Photo of Ingeborg Bachmann
Ingeborg Bachmann was born in Klagenfurt, Carinthia on June 25, 1926. She studied philosophy, psychology and German philology in Vienna, and soon published her first short story. Her literary career was enhanced by contact with Hans Weigel (literateur and sponsor of young post-war literature) and the legendary literary circle known as Gruppe 47, whose members also included Ilse Aichinger, Paul Celan, Heinrich Böll, Marcel Reich-Ranicki and Günter Grass.

A job at the radio station Rot-Weiss-Rot enabled Bachmann to obtain an overview of contemporary literature and also supplied her with a decent income, making possible proper literary work. Furthermore, her first radio plays were published by the station.
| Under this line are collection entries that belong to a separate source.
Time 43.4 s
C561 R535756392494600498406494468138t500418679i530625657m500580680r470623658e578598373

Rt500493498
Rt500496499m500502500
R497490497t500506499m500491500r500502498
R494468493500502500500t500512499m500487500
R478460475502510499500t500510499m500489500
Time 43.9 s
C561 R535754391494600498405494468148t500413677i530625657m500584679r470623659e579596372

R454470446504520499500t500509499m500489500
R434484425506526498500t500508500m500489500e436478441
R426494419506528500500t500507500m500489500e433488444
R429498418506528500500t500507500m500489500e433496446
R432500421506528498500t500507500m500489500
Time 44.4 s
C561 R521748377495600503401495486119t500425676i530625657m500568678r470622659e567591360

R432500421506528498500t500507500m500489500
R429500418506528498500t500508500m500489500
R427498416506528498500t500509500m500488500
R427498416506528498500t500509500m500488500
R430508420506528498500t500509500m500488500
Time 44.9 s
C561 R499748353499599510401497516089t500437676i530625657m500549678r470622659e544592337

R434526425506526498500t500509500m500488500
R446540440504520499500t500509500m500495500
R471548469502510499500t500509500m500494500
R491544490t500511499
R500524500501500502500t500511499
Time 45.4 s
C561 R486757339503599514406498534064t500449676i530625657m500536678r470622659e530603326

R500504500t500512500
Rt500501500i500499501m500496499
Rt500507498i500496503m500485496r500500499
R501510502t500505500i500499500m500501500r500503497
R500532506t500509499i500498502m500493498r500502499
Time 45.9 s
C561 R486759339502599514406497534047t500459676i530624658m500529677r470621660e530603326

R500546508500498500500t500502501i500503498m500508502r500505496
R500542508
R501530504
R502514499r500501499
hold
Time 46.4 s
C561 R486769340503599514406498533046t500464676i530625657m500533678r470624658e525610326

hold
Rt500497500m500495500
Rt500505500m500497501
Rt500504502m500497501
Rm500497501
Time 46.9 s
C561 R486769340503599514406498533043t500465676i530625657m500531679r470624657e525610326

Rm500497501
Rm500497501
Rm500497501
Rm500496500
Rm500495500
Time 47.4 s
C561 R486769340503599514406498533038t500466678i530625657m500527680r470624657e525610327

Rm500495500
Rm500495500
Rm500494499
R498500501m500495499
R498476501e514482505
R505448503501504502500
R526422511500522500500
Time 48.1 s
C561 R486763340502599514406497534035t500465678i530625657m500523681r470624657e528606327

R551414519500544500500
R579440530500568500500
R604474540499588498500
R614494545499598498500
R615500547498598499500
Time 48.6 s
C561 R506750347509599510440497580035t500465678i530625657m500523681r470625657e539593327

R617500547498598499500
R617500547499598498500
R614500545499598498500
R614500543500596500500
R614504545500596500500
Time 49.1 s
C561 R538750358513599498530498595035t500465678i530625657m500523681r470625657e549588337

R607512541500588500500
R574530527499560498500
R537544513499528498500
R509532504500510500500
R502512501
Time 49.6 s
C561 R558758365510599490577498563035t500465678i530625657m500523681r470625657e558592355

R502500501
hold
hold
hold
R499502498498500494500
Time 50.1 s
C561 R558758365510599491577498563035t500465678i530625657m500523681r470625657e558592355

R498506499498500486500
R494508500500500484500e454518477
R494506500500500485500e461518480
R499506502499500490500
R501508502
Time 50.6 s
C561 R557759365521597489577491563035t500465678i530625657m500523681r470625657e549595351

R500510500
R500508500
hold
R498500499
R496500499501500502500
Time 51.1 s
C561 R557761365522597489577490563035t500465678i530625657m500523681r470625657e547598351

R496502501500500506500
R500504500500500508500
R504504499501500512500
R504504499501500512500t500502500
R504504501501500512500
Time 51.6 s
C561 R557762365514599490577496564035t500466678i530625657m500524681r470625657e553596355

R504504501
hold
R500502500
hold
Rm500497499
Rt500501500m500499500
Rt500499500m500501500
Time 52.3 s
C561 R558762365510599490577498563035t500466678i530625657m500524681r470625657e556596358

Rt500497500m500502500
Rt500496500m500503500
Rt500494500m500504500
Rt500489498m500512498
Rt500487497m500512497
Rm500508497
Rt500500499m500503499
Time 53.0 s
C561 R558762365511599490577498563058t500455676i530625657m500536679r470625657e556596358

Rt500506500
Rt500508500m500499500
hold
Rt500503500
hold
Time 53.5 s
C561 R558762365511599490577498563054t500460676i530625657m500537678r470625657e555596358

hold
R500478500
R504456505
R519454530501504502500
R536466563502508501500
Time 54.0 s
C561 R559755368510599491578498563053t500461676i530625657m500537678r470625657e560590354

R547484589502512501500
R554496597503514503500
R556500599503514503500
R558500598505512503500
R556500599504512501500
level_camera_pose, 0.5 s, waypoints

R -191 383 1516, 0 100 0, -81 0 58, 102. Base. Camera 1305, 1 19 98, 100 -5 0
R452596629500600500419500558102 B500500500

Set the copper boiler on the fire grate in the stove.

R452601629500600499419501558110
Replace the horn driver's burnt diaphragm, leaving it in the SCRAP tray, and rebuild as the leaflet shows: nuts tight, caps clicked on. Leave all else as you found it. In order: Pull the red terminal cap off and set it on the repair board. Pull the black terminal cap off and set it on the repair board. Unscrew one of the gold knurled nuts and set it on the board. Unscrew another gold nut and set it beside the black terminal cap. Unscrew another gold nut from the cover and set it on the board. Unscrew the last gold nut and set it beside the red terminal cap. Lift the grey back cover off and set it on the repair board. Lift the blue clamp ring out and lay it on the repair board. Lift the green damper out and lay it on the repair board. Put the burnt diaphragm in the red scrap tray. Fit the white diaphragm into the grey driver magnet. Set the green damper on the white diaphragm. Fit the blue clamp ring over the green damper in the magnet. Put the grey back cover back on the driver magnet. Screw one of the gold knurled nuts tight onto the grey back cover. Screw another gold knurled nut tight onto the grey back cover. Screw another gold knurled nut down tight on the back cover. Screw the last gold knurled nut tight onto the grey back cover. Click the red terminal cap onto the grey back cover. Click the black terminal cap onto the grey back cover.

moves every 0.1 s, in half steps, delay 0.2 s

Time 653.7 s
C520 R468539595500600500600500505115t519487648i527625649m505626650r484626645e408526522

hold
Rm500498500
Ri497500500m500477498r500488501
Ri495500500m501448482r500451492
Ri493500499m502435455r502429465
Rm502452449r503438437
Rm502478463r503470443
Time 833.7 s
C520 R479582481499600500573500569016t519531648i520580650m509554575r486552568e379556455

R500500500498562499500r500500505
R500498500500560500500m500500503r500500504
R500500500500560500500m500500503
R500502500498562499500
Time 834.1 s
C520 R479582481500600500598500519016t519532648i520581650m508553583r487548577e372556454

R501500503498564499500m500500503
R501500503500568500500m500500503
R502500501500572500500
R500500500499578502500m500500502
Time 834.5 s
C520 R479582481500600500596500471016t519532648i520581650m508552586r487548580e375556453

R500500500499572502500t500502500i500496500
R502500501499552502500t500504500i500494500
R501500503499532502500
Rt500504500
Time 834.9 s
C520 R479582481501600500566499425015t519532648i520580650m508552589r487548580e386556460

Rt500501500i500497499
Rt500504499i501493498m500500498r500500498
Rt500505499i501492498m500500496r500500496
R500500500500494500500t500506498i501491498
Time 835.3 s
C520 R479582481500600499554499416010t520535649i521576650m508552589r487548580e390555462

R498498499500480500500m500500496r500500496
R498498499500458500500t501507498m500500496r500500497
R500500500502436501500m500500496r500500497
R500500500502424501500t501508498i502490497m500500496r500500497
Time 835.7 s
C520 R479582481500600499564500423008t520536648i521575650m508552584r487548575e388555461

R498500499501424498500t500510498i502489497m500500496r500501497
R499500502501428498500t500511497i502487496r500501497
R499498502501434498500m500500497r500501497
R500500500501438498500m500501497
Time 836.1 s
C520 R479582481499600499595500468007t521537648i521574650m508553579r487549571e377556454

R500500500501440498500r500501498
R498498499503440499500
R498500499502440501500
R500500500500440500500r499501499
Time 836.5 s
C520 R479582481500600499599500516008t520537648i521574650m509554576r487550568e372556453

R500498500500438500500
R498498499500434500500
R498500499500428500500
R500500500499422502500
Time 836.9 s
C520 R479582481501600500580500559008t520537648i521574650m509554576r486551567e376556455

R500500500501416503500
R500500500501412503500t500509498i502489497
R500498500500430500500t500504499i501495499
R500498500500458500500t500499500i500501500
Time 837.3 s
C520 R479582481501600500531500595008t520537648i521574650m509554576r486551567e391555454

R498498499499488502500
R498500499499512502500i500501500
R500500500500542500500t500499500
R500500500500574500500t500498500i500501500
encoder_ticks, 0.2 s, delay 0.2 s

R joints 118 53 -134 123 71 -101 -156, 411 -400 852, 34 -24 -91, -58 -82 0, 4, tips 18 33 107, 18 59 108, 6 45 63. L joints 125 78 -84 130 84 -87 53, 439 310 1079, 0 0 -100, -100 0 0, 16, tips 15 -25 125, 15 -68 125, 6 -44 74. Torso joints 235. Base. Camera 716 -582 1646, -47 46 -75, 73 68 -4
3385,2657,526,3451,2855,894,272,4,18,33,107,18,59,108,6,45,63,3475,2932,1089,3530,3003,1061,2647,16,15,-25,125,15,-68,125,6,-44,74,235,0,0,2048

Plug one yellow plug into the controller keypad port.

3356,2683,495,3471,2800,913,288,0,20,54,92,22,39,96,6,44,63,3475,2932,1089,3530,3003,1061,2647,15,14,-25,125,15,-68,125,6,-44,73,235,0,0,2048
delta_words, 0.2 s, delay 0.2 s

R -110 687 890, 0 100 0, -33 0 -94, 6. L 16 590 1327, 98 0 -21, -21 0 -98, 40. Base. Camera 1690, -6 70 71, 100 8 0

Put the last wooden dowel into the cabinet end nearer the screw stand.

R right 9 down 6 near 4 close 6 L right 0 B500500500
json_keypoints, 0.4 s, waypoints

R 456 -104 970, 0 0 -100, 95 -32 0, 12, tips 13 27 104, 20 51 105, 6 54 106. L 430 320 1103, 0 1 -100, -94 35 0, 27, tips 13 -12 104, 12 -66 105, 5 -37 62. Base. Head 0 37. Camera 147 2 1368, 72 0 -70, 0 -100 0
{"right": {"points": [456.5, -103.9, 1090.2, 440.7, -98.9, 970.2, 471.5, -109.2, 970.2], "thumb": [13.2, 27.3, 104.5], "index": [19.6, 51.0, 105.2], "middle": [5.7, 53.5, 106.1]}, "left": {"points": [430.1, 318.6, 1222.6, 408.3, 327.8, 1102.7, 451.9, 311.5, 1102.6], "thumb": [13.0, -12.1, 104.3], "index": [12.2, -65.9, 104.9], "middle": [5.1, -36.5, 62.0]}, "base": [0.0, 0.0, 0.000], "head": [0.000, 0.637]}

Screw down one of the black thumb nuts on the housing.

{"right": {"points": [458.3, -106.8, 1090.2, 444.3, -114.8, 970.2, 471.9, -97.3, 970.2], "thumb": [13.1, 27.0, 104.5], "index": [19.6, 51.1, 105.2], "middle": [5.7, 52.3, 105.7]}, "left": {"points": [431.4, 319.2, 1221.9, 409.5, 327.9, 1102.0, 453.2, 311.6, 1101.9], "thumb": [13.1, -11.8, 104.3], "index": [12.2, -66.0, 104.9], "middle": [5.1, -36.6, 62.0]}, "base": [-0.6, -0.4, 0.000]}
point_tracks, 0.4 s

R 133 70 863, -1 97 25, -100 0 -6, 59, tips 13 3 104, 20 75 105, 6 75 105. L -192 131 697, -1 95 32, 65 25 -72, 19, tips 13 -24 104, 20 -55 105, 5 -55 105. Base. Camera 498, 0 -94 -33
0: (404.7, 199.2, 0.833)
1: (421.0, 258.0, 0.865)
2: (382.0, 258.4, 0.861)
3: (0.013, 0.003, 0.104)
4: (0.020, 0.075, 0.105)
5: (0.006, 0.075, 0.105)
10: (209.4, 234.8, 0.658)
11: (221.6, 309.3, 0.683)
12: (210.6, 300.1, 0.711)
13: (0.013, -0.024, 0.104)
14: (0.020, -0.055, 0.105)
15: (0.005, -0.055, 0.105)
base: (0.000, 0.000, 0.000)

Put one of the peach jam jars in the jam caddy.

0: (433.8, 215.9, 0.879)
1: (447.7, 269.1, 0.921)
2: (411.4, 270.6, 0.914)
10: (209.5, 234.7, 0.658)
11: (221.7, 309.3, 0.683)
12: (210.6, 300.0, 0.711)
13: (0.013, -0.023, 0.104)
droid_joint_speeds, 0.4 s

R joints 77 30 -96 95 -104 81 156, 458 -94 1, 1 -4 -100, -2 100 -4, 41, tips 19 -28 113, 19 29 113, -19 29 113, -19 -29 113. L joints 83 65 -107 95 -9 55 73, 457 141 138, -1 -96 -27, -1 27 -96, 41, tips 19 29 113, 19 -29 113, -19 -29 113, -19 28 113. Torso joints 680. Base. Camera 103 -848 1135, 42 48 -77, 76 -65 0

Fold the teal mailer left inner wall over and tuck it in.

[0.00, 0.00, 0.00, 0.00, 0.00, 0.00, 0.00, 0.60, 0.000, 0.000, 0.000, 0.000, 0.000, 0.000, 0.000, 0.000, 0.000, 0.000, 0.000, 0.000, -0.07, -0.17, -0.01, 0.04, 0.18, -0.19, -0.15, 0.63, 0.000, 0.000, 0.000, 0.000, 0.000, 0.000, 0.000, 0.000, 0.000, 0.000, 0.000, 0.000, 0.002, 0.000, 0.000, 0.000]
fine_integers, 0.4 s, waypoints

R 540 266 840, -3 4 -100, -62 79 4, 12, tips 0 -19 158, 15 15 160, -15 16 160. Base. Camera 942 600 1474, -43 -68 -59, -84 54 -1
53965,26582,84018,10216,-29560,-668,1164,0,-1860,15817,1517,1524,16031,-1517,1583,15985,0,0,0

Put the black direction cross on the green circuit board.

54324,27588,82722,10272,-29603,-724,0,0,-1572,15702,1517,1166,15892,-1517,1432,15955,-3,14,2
In 1953, she moved to Rome, Italy, where she spent the large part of the following years working on poems, essays, opera libretti and short stories which soon brought with them international fame and numerous awards. Her relationship with Max Frisch (Swiss author, 1911-1991) took her to Switzerland and bestowed the role of the second protagonist in Frisch's Mein Name sei Gantenbein upon her.

Bachmann's work primarily focuses on themes like personal boundaries, establishment of the truth, and philosophy of language, the latter in the tradition of Ludwig Wittgenstein.

Ingeborg Bachmann died in a Roman hospital three weeks after a fire in her bedroom, on October 17, 1973. The real cause of her death remains unsolved. Rumors have persisted that she did not succumb to the burns but to her long habit of compulsive pill-taking, which was prevented by the stay in hospital.